Inside story of the cartel that steals crude with impunity4 min read
•How Sylva, Kyari convinced Buhari to hire Tompolo
For many years, security personnel deployed in the Niger Delta to guard oil installations and stop crude oil bunkering had turned themselves into oil bandits in collusion with some International Oil Companies, IOCs, government officials and oil bunkers.
They all blamed community folks and minor bunkers for illegally refining crude with amateur technology in the creeks.
There was nobody to speak out for the endangered communities until the Minister of State for Resources, Chief Timipre Sylva, and Group Managing Director of NNPCL, Dr. Mele Kyari, under immense pressure from President Muhammadu Buhari, to stop the increasing oil theft, thought out of the box.
Sylva and Kyari had been in contact separately and mutually with the former leader of the Movement for the Emancipation of the Niger Delta, Government Ekpemupolo, alias Tompolo, for more than a year over the worsening theft.
Their discussions convinced the duo that he could be a magic wand, but each time Tompolo’s name came up in Aso Villa, and private meetings, some top security officials pooh-poohed the idea.
It was easy for Buhari, who, in 2016, cancelled a “no cure no pay” contract that Global West, a company in which Tompolo served, as a technical partner, without a lucid understanding of the surrounding intrigues, to agree with the naysayers.
However, with each passing day in their discussions and intelligence from Tompolo on the connivance of security and industry officials without which the massive thieving would not be possible, Sylva and Kyari approached Buhari with accessible facts.
They did not find it difficult getting the buy-in of the Chief of the Defense Staff, General Lucky Irabor, who already had the instructions of the Commander-in-Chief to confront the situation head-on and bring the perpetrators to book.
Finally, a converted President approved the hiring of Tompolo, especially as the private surveillance contractors, who had been on the job, in the last few years, had done little.
The trio of Irabor, Sylva, and Kyari are together, ever since, the battle.
Tompolo’s engagement by Nigerian National Petroleum Corporation Limited (NNPCL) triggered quite some controversy, but Sylva and Kyari were unmoved by the many distractions.
What was clear to them was that the illegal bunkering points had to be discovered and clamped; conspiring security and industry officials also had to be identified and disciplined, and the entire surveillance system overhauled for oil production to pick up once again.

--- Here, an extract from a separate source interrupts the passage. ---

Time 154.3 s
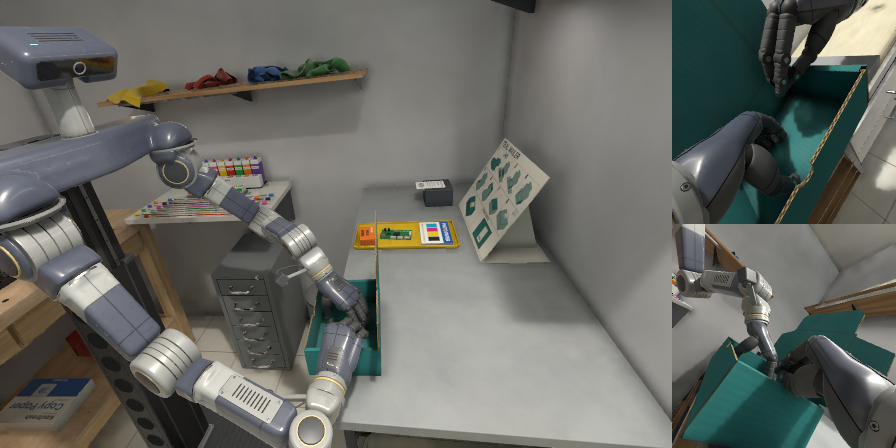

Sunday Vanguard learned that some top security officials serving in Lagos and Abuja were part of the oil-bunkering consortium with their foot soldiers in the oil-rich region.
The oil cabal allegedly sponsored a campaign of calumny against Tompolo, recruiting some youths to protest against the ex-militant leader handling pipeline surveillance contracts in their areas.
It was not surprising when the former militant leader, who boasted that he knows the in-and-out of all the creeks in the Niger Delta, started making startling discoveries, less than a month, after his company, Tantita Security Services Nigeria Limited, TSSNL, was engaged.
Working with selected security officials, Tompolo’s men uncovered large-scale and sophisticated oil theft machinery going on in the deep swamps at Yokri, close to the Forcados Terminal.
According to reports, experts use high-powered technology to steal crude oil from the trans-Forcados pipeline, which belongs to the NNPCL and its partners, and convey it through a four-kilometre underwater pipeline to a platform in the sea, where they loaded into vessels and sell overseas.
So far, Tantita has discovered at least 58 illegal connections to the trans-Escravos, trans-Forcados, and other major trunk lines by oil bunkers in Delta and Bayelsa states.
On October 6, operatives of the ex-militant leader laid ambush for a suspected oil syndicate, and apprehended the captain and seven other crew members, while they were pumping crude oil from an illegal connection they affixed to a Chevron pipeline in the Warri River.
Why the authorities permitted the burning of the 87-meter-long ocean-going vessel, MT Deino, and over 650 cubic meters of crude oil recovered from the crew, which ought to be evidence for the prosecution of the suspects, remains a puzzle
Suspected members of the oil syndicate, who are already feeling the heat of Tompolo’s involvement in pipeline surveillance, have reached out to him through decoys to simmer down while more desperate ones sent threatening messages to him and some of his boys to back off.
Besides security officials, IOCs and major bunkers, ex-militant leaders and locals are part of the thieving racket.
Tantita officials confided in Sunday Vanguard, last week, that more revelations were coming as the company would dig out more obscured undertakings.
The involvement of military personnel in oil bunkering in the region is an open secret; the only difficulty, all these years, is who will be bold enough to say it.
By his moral fibre and training, Tompolo is not afraid of the military, which was why Sylva and Kyari reportedly chose him for the delicate assignment.